Witnesses to Our Lives
There’s something special that exists with reconnecting with your “old school” friends. These are friends that go way back to your youth: from grade school, high school, and your twenties. Despite the fact that it may have been years since you spoke, sometimes when you reconnect it may feel like no time has passed. It’s like a time capsule. These people were witnesses to your life before. If you want to excavate and dust off what once was, spend some time with them. Your memory will be triggered.
When we were young, it’s easy to stay connected. People then get engaged, married, then have children. We receive the invitations to these events and attend the accompanying ceremonies. But then there are no more official and formal excuses to stay in touch, and we begin to drift apart. Now that I am nearing 40, the odd time that I may hear from an old friend is when people die. People who once were in your circle of friends, one by one die.
When I see these old pals, I am transported back to the age that I was when we were emotionally close. It’s as if the fountain of youth that truly exists. It’s unbelievable that my 20 year high school reunion occurred last year. Internally, I am still 21 years old.
Although there may have been fall outs and mishaps with our friends, the more time passes, there is this realization that life is too short for pettiness. This is the gift that death gives us. It’s a reminder that we should live fully. Life is too precious to harbor anger or resentment, or past dramas. Comparatively it’s true that we can’t keep everyone in our life at the same capacity, there is something special with old friends.

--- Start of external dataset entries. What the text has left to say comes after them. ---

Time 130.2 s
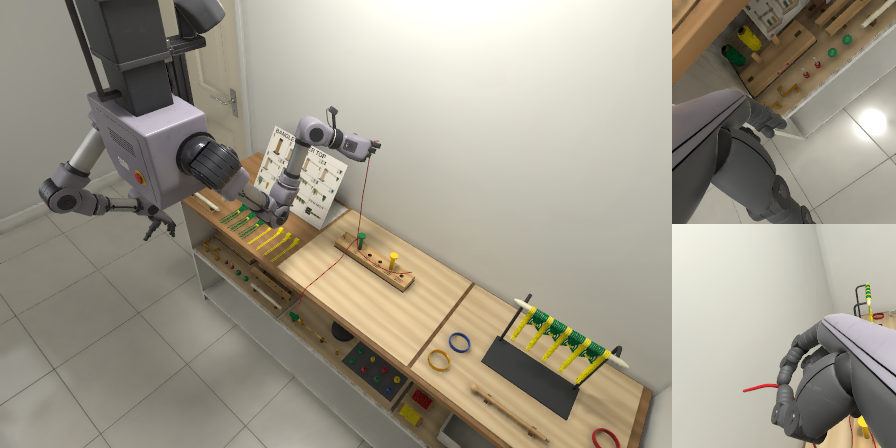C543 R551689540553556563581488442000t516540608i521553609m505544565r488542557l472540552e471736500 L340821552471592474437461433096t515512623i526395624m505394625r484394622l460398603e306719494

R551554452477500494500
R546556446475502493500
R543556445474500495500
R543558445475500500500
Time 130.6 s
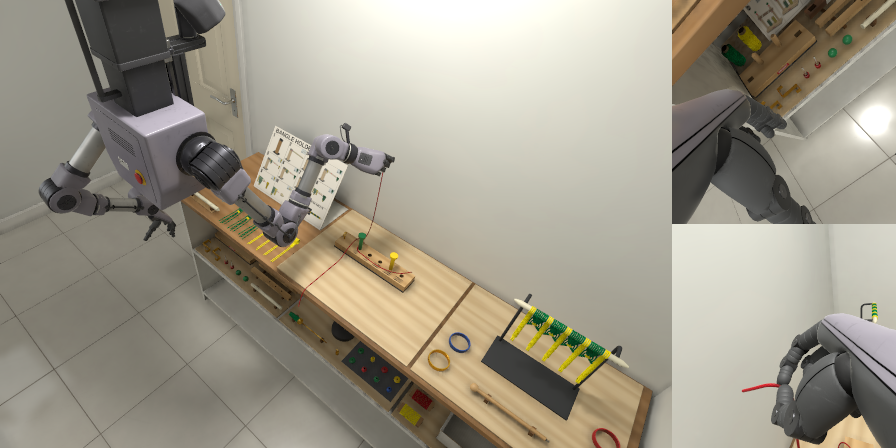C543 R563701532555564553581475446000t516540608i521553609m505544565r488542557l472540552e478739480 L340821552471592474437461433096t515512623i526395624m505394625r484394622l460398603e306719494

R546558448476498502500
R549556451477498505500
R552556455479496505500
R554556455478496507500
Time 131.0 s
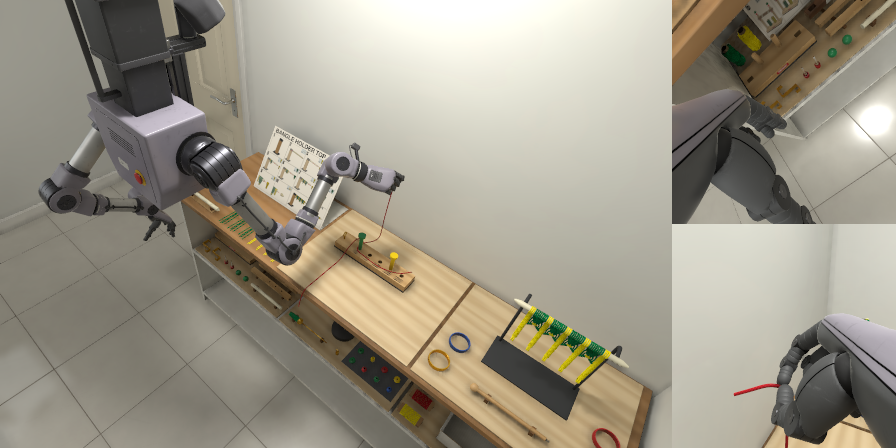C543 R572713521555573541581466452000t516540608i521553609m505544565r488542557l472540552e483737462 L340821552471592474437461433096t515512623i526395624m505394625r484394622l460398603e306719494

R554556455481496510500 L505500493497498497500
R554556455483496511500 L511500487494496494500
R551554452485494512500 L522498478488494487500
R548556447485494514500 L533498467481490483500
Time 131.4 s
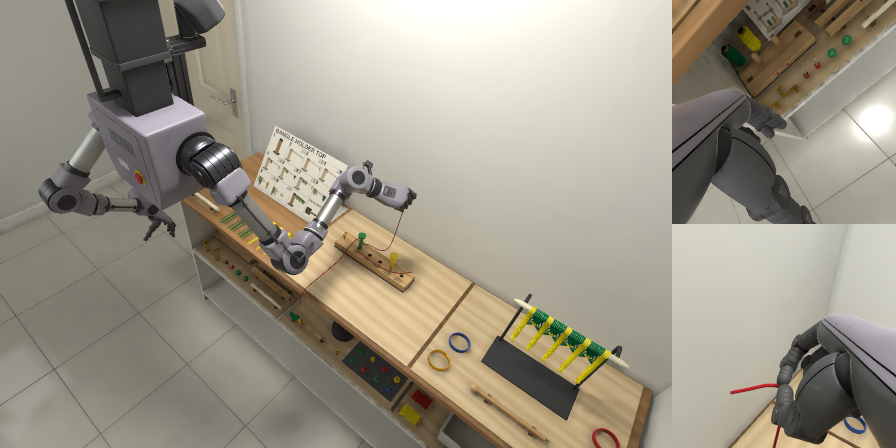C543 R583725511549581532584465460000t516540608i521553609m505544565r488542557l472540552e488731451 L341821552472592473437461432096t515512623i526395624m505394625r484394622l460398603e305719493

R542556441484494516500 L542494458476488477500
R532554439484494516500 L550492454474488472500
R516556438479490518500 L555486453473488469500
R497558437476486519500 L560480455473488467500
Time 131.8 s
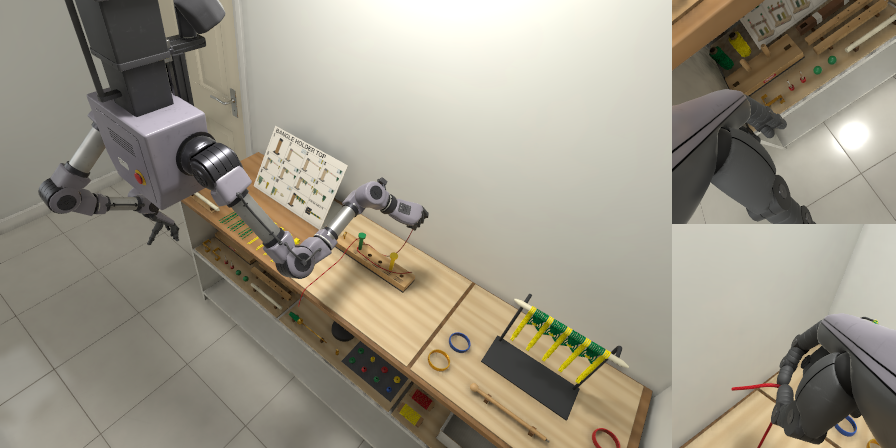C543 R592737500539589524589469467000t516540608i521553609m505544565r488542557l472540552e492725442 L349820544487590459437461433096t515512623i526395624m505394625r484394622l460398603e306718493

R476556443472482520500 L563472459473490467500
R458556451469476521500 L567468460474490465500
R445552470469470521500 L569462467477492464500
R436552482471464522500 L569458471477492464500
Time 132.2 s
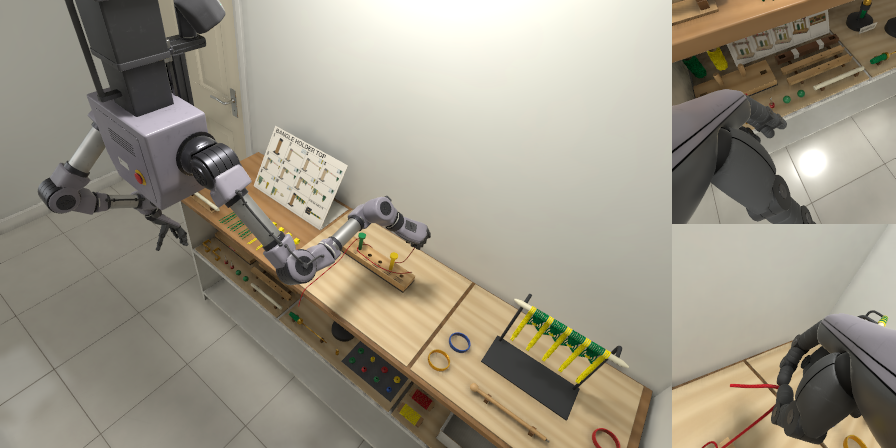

They remember you when you had your first kiss, crush, or boyfriend. They remember and were present at graduations, and maybe even know your family pets who have long since been deceased. They remember. You don’t have to live out that memory in your head, questioning what was real. You can discuss it and share reflections together.
I was at a presentation recently given by acclaimed psychiatrist Dr. Irvin Yalom who began reflecting on his life. He shared particular memories of his 6 friends from medical school who he ditched anatomy lab with and would play bridge. Several of them died within several months of each other recently. His encouraged Yalom to google two of the remaining crew to see how he could connect. Google informed him the other two had died. Yalom had the realization that he was now the holder of all of these specific memories. He began to question what happens to those memories, when all that were present have now become deceased? There was no body left to be the vessel to store these experiences. Would they expire after the last member of the group took his last breath?
The gift of death is the reminder to live. I do not need another notification of a deceased friend to keep this in the forefront of my brain. The question becomes how am I living my values? Can I keep those who were witnesses to my life close at hand? We currently still are living vessels that store these memories, and have the capacity to share them with each other. I don’t need to live in the past, but it’s good to know while we are all alive I can visit it when needed.